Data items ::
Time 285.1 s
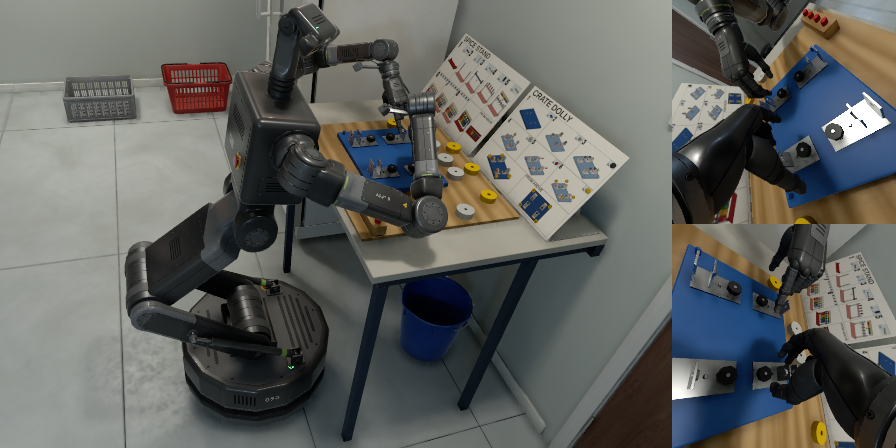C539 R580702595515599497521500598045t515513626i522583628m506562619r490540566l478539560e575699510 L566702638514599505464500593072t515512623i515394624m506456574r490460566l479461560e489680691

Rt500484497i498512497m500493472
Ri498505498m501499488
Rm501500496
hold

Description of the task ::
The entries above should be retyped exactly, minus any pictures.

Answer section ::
Time 285.1 s
C539 R580702595515599497521500598045t515513626i522583628m506562619r490540566l478539560e575699510 L566702638514599505464500593072t515512623i515394624m506456574r490460566l479461560e489680691

Rt500484497i498512497m500493472
Ri498505498m501499488
Rm501500496
hold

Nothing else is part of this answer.